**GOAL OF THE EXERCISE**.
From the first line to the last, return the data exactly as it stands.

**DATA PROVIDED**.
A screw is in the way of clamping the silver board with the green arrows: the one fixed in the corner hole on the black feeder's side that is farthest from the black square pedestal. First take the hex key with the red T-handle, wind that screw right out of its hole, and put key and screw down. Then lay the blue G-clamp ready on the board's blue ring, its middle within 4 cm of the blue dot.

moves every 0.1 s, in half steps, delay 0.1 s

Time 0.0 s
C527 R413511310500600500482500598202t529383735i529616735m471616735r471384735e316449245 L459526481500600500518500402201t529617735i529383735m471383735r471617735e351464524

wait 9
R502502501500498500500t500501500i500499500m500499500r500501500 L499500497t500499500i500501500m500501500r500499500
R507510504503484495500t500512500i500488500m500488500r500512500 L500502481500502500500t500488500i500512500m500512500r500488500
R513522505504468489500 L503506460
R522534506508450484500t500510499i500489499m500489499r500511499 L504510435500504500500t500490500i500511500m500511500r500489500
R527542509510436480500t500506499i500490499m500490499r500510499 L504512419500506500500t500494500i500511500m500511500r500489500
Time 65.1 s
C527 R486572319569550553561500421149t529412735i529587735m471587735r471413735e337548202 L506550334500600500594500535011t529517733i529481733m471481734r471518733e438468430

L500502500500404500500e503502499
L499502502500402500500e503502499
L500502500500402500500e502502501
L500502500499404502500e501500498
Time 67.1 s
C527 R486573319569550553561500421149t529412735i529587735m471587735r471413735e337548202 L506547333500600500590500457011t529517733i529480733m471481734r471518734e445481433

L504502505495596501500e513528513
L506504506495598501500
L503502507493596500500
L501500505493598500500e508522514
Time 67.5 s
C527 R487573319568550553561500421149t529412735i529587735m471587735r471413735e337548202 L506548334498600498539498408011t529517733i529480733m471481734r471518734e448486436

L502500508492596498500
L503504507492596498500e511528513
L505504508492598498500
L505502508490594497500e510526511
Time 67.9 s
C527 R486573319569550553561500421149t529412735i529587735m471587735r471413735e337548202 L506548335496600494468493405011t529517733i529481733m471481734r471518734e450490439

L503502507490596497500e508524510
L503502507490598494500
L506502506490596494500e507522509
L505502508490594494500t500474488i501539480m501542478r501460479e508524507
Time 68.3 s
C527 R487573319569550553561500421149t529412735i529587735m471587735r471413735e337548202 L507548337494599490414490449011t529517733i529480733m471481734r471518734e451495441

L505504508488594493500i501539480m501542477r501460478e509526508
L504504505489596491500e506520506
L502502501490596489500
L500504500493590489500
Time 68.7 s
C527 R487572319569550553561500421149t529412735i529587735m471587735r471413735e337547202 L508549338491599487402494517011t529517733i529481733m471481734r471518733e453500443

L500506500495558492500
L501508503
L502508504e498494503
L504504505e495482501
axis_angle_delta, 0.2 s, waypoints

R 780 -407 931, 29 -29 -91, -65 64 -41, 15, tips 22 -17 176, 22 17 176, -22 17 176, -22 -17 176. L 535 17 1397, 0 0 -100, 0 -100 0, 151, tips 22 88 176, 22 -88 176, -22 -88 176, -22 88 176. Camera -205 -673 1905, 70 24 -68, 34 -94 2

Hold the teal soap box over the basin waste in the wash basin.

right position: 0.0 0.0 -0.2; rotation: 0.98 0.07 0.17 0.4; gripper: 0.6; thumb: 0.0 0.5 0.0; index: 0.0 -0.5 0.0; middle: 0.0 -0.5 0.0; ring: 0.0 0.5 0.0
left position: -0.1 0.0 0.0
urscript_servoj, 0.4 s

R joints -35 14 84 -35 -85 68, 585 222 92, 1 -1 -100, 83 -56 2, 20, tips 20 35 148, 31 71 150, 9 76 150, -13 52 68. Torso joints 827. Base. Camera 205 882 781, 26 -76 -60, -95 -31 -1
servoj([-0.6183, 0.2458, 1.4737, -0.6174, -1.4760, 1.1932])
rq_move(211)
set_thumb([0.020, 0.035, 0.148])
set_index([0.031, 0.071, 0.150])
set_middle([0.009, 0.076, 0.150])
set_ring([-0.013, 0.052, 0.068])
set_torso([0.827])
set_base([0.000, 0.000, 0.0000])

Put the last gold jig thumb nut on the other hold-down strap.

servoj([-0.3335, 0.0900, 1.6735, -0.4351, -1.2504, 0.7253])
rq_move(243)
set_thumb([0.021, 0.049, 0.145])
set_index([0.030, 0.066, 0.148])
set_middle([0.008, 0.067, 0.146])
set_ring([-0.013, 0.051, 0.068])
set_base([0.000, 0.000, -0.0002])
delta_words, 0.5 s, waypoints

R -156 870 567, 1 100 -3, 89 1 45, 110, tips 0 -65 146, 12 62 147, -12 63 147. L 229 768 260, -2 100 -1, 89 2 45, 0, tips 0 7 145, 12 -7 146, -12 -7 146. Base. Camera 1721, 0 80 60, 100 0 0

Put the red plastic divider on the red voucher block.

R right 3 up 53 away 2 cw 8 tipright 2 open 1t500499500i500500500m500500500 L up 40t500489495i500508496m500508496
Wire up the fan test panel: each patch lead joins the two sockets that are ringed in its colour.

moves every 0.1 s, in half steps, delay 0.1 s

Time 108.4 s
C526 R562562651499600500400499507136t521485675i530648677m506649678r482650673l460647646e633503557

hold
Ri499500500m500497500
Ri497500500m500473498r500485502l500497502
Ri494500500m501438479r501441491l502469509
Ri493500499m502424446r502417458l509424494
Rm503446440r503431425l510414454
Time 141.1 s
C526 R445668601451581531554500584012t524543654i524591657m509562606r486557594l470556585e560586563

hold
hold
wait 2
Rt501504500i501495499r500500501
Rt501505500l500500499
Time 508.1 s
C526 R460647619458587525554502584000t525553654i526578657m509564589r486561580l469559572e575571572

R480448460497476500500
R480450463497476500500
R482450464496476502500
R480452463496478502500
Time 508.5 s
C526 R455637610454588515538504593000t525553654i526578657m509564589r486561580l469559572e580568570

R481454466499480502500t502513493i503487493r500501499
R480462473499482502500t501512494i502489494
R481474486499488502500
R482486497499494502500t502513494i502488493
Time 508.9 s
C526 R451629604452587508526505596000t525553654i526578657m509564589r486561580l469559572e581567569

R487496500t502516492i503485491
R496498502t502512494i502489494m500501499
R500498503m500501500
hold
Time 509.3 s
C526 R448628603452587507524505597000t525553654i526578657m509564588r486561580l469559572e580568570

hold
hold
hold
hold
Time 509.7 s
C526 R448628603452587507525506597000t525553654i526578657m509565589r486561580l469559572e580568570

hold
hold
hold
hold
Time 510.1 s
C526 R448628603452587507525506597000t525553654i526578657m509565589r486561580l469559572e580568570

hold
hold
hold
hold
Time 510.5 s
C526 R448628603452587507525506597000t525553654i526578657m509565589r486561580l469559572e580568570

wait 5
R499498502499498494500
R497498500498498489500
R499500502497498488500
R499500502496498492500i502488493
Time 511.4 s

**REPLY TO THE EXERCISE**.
A screw is in the way of clamping the silver board with the green arrows: the one fixed in the corner hole on the black feeder's side that is farthest from the black square pedestal. First take the hex key with the red T-handle, wind that screw right out of its hole, and put key and screw down. Then lay the blue G-clamp ready on the board's blue ring, its middle within 4 cm of the blue dot.

moves every 0.1 s, in half steps, delay 0.1 s

Time 0.0 s
C527 R413511310500600500482500598202t529383735i529616735m471616735r471384735e316449245 L459526481500600500518500402201t529617735i529383735m471383735r471617735e351464524

wait 9
R502502501500498500500t500501500i500499500m500499500r500501500 L499500497t500499500i500501500m500501500r500499500
R507510504503484495500t500512500i500488500m500488500r500512500 L500502481500502500500t500488500i500512500m500512500r500488500
R513522505504468489500 L503506460
R522534506508450484500t500510499i500489499m500489499r500511499 L504510435500504500500t500490500i500511500m500511500r500489500
R527542509510436480500t500506499i500490499m500490499r500510499 L504512419500506500500t500494500i500511500m500511500r500489500
Time 65.1 s
C527 R486572319569550553561500421149t529412735i529587735m471587735r471413735e337548202 L506550334500600500594500535011t529517733i529481733m471481734r471518733e438468430

L500502500500404500500e503502499
L499502502500402500500e503502499
L500502500500402500500e502502501
L500502500499404502500e501500498
Time 67.1 s
C527 R486573319569550553561500421149t529412735i529587735m471587735r471413735e337548202 L506547333500600500590500457011t529517733i529480733m471481734r471518734e445481433

L504502505495596501500e513528513
L506504506495598501500
L503502507493596500500
L501500505493598500500e508522514
Time 67.5 s
C527 R487573319568550553561500421149t529412735i529587735m471587735r471413735e337548202 L506548334498600498539498408011t529517733i529480733m471481734r471518734e448486436

L502500508492596498500
L503504507492596498500e511528513
L505504508492598498500
L505502508490594497500e510526511
Time 67.9 s
C527 R486573319569550553561500421149t529412735i529587735m471587735r471413735e337548202 L506548335496600494468493405011t529517733i529481733m471481734r471518734e450490439

L503502507490596497500e508524510
L503502507490598494500
L506502506490596494500e507522509
L505502508490594494500t500474488i501539480m501542478r501460479e508524507
Time 68.3 s
C527 R487573319569550553561500421149t529412735i529587735m471587735r471413735e337548202 L507548337494599490414490449011t529517733i529480733m471481734r471518734e451495441

L505504508488594493500i501539480m501542477r501460478e509526508
L504504505489596491500e506520506
L502502501490596489500
L500504500493590489500
Time 68.7 s
C527 R487572319569550553561500421149t529412735i529587735m471587735r471413735e337547202 L508549338491599487402494517011t529517733i529481733m471481734r471518733e453500443

L500506500495558492500
L501508503
L502508504e498494503
L504504505e495482501
axis_angle_delta, 0.2 s, waypoints

R 780 -407 931, 29 -29 -91, -65 64 -41, 15, tips 22 -17 176, 22 17 176, -22 17 176, -22 -17 176. L 535 17 1397, 0 0 -100, 0 -100 0, 151, tips 22 88 176, 22 -88 176, -22 -88 176, -22 88 176. Camera -205 -673 1905, 70 24 -68, 34 -94 2

Hold the teal soap box over the basin waste in the wash basin.

right position: 0.0 0.0 -0.2; rotation: 0.98 0.07 0.17 0.4; gripper: 0.6; thumb: 0.0 0.5 0.0; index: 0.0 -0.5 0.0; middle: 0.0 -0.5 0.0; ring: 0.0 0.5 0.0
left position: -0.1 0.0 0.0
urscript_servoj, 0.4 s

R joints -35 14 84 -35 -85 68, 585 222 92, 1 -1 -100, 83 -56 2, 20, tips 20 35 148, 31 71 150, 9 76 150, -13 52 68. Torso joints 827. Base. Camera 205 882 781, 26 -76 -60, -95 -31 -1
servoj([-0.6183, 0.2458, 1.4737, -0.6174, -1.4760, 1.1932])
rq_move(211)
set_thumb([0.020, 0.035, 0.148])
set_index([0.031, 0.071, 0.150])
set_middle([0.009, 0.076, 0.150])
set_ring([-0.013, 0.052, 0.068])
set_torso([0.827])
set_base([0.000, 0.000, 0.0000])

Put the last gold jig thumb nut on the other hold-down strap.

servoj([-0.3335, 0.0900, 1.6735, -0.4351, -1.2504, 0.7253])
rq_move(243)
set_thumb([0.021, 0.049, 0.145])
set_index([0.030, 0.066, 0.148])
set_middle([0.008, 0.067, 0.146])
set_ring([-0.013, 0.051, 0.068])
set_base([0.000, 0.000, -0.0002])
delta_words, 0.5 s, waypoints

R -156 870 567, 1 100 -3, 89 1 45, 110, tips 0 -65 146, 12 62 147, -12 63 147. L 229 768 260, -2 100 -1, 89 2 45, 0, tips 0 7 145, 12 -7 146, -12 -7 146. Base. Camera 1721, 0 80 60, 100 0 0

Put the red plastic divider on the red voucher block.

R right 3 up 53 away 2 cw 8 tipright 2 open 1t500499500i500500500m500500500 L up 40t500489495i500508496m500508496
Wire up the fan test panel: each patch lead joins the two sockets that are ringed in its colour.

moves every 0.1 s, in half steps, delay 0.1 s

Time 108.4 s
C526 R562562651499600500400499507136t521485675i530648677m506649678r482650673l460647646e633503557

hold
Ri499500500m500497500
Ri497500500m500473498r500485502l500497502
Ri494500500m501438479r501441491l502469509
Ri493500499m502424446r502417458l509424494
Rm503446440r503431425l510414454
Time 141.1 s
C526 R445668601451581531554500584012t524543654i524591657m509562606r486557594l470556585e560586563

hold
hold
wait 2
Rt501504500i501495499r500500501
Rt501505500l500500499
Time 508.1 s
C526 R460647619458587525554502584000t525553654i526578657m509564589r486561580l469559572e575571572

R480448460497476500500
R480450463497476500500
R482450464496476502500
R480452463496478502500
Time 508.5 s
C526 R455637610454588515538504593000t525553654i526578657m509564589r486561580l469559572e580568570

R481454466499480502500t502513493i503487493r500501499
R480462473499482502500t501512494i502489494
R481474486499488502500
R482486497499494502500t502513494i502488493
Time 508.9 s
C526 R451629604452587508526505596000t525553654i526578657m509564589r486561580l469559572e581567569

R487496500t502516492i503485491
R496498502t502512494i502489494m500501499
R500498503m500501500
hold
Time 509.3 s
C526 R448628603452587507524505597000t525553654i526578657m509564588r486561580l469559572e580568570

hold
hold
hold
hold
Time 509.7 s
C526 R448628603452587507525506597000t525553654i526578657m509565589r486561580l469559572e580568570

hold
hold
hold
hold
Time 510.1 s
C526 R448628603452587507525506597000t525553654i526578657m509565589r486561580l469559572e580568570

hold
hold
hold
hold
Time 510.5 s
C526 R448628603452587507525506597000t525553654i526578657m509565589r486561580l469559572e580568570

wait 5
R499498502499498494500
R497498500498498489500
R499500502497498488500
R499500502496498492500i502488493
Time 511.4 s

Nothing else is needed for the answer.